Prompt: Partly customizable
Negative Prompt: No user edit needed
Steps: No user edit needed
Sampler: No user edit needed
CFG Scale: Depends on user needs
Seed: No user edit needed
Size: No user edit needed
Model: Depends on user needs
Denoising strength: Depends on user needs
Mask blur: Depends on user needs
Create good lighting via color extraction
The color extraction step occurs outside of Stable Diffusion. It ensures that the background lighting matches the uploaded image.

Here’s a hypothetical example:
Final Designs
UI Designs
A selection of final UI screens from CreatorLoop. You can find the Figma file below for more details.
Motion Design
All motion UIs were fully designed and animated by me to bring the product experience to life.
Impact & Results
  • Hit 100K in ARR by January 2024
  • Generated More Than 50K Photos for brands
  • Got acquired by Spearhead before the Node App deal closed
Testimonials & brands we worked with

"I'm impressed by the pictures. They are very neat! I'm excited to explore the full capabilities of CreatorLoop for other use-cases."

Marketing Manager at Unilock

"CreatorLoop helps us make ideas happen faster and cheaper. It’s a great generative AI start-up that has an interesting value prop for efficiencies in image generation."
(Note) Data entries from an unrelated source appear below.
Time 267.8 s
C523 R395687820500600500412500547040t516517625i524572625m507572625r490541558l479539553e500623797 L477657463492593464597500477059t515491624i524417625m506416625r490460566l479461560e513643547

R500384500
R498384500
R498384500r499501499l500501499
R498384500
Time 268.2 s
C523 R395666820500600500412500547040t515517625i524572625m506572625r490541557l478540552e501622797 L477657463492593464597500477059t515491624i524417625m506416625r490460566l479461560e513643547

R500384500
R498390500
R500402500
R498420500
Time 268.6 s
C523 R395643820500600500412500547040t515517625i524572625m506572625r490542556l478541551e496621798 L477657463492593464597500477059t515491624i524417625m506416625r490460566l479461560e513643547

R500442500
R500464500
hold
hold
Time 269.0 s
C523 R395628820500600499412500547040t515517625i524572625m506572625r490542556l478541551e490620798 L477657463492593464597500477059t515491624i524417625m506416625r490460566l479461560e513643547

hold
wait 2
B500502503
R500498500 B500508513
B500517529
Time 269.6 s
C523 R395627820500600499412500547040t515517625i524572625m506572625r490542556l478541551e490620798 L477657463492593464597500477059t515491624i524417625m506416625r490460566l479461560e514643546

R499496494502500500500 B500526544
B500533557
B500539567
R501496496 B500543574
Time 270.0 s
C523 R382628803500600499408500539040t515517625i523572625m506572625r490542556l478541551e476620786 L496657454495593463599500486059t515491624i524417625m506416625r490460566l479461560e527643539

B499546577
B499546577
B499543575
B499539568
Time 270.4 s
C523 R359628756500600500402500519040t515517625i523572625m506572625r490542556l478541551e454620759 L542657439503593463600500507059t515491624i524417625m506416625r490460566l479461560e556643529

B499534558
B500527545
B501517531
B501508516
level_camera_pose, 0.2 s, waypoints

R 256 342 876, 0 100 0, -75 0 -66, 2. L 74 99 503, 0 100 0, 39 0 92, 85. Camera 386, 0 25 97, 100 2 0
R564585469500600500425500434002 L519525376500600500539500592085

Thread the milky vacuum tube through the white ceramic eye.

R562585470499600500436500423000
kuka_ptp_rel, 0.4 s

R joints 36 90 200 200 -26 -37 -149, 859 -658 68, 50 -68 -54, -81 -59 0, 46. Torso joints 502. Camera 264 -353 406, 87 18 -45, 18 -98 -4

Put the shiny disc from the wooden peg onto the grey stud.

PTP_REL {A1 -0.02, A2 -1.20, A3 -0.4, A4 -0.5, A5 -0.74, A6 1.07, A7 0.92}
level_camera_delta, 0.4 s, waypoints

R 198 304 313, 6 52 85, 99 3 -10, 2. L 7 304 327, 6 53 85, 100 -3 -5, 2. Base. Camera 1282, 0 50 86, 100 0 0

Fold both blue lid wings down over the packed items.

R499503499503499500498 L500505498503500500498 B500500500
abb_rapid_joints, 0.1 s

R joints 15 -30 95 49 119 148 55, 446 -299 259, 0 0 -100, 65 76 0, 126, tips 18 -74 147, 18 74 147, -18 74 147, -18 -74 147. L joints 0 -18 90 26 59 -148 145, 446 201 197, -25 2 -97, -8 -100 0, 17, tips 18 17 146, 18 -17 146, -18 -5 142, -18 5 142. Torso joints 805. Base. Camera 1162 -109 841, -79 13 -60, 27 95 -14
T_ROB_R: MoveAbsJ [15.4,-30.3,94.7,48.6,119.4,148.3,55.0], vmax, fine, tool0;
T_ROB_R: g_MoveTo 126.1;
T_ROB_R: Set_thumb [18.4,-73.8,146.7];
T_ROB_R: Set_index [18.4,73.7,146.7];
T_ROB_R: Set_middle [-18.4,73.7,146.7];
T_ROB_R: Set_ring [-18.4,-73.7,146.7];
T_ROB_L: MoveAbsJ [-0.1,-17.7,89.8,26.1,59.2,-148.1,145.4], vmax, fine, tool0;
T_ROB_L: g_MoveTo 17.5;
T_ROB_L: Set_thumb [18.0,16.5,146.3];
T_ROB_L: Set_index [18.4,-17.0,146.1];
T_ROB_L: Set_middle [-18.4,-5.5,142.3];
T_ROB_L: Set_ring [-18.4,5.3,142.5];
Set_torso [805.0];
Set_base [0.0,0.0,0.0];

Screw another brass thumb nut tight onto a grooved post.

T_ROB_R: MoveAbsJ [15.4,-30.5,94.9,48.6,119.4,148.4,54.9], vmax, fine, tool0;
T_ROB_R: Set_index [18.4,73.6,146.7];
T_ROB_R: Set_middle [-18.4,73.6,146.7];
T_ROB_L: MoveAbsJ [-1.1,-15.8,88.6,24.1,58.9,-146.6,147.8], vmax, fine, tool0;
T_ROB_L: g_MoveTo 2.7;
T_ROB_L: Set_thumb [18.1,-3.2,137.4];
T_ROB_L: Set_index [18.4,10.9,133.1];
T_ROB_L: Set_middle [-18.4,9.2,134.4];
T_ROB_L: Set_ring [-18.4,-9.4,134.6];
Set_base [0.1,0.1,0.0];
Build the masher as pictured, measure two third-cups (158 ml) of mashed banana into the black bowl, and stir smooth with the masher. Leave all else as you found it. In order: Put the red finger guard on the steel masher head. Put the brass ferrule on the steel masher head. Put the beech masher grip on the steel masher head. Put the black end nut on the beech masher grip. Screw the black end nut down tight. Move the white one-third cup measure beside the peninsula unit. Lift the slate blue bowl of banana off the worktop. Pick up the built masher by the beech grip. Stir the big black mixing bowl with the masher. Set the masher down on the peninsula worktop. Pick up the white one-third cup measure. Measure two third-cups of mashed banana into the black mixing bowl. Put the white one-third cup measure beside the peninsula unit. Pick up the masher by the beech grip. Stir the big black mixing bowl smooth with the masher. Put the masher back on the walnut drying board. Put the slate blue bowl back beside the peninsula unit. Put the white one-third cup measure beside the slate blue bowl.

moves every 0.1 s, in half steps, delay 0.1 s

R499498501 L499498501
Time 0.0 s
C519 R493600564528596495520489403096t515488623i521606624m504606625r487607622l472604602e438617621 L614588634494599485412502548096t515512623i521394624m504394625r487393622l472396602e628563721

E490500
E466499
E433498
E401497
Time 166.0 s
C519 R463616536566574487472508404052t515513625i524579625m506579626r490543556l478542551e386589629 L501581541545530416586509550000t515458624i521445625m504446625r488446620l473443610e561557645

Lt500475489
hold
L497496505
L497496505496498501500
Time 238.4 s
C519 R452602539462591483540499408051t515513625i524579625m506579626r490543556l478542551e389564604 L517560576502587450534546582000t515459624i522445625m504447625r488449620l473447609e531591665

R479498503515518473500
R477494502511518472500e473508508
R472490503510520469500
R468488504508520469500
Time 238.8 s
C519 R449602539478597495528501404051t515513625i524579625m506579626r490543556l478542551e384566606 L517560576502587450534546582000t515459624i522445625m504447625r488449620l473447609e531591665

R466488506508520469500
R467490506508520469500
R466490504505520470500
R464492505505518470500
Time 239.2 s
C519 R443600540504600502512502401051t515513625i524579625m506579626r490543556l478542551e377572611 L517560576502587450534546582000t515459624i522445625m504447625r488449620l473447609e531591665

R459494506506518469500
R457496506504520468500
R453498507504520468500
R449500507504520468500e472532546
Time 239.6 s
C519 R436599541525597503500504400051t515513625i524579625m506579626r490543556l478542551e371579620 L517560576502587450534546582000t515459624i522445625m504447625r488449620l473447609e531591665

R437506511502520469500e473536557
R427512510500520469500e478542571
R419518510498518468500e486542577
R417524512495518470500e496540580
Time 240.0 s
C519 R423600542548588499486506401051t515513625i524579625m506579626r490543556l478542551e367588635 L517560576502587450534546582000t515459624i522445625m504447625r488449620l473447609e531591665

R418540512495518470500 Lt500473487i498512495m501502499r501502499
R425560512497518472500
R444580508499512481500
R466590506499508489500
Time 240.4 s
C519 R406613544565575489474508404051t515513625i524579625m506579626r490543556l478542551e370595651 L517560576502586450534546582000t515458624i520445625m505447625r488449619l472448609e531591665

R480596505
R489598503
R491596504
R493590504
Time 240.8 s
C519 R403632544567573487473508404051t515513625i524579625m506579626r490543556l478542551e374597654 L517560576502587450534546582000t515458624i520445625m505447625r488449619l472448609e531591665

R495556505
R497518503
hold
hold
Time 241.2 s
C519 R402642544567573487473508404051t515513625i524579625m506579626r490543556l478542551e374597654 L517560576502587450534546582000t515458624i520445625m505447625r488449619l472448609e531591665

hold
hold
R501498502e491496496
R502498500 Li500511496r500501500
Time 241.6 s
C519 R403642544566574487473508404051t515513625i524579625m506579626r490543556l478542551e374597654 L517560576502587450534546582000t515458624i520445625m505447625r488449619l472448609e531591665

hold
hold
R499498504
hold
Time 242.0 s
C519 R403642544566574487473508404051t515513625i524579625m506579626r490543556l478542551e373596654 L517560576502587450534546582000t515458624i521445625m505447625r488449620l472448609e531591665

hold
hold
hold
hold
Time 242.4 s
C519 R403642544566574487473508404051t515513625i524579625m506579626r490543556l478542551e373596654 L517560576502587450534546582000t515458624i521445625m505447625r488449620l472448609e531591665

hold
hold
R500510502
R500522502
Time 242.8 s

VP Strategy at McCann Worldgroup

"Creatorloop's technology is a wonderful match for us. We want to integrate their API into our ecosystem to generate images for the dealerships we work with."

CEO at Spearhead

Takeaways & Future
GPU Learnings
Working on Creatorloop highlighted the importance of considering compute when designing for generative AI applications. By accounting for the cost of GPUs and potential wait times, designers can create more cost-effective experiences and thoughtfully design waiting states for users.
What I’d do differently
1. Designing for Long Waits
  • I wish I had been more intentional in designing wait states. I could have used them to convey product information or delight customers in various ways.
2. Switched from Automatic1111 (WebUI) to ComfyUI
  • We were proud of the workflows we built, but in hindsight, switching away from Automatic1111 sooner would’ve saved time and enabled faster iteration.
  • ComfyUI wasn’t available when we started, but it would’ve been ideal for dealership-specific styles. It would’ve made it easier to experiment with LoRA fine-tuning and scale model customization efficiently.
  • We developed an Img2Vid workflow, but couldn’t launch it—generation was too slow and critical Stable Diffusion settings weren’t supported in Automatic1111.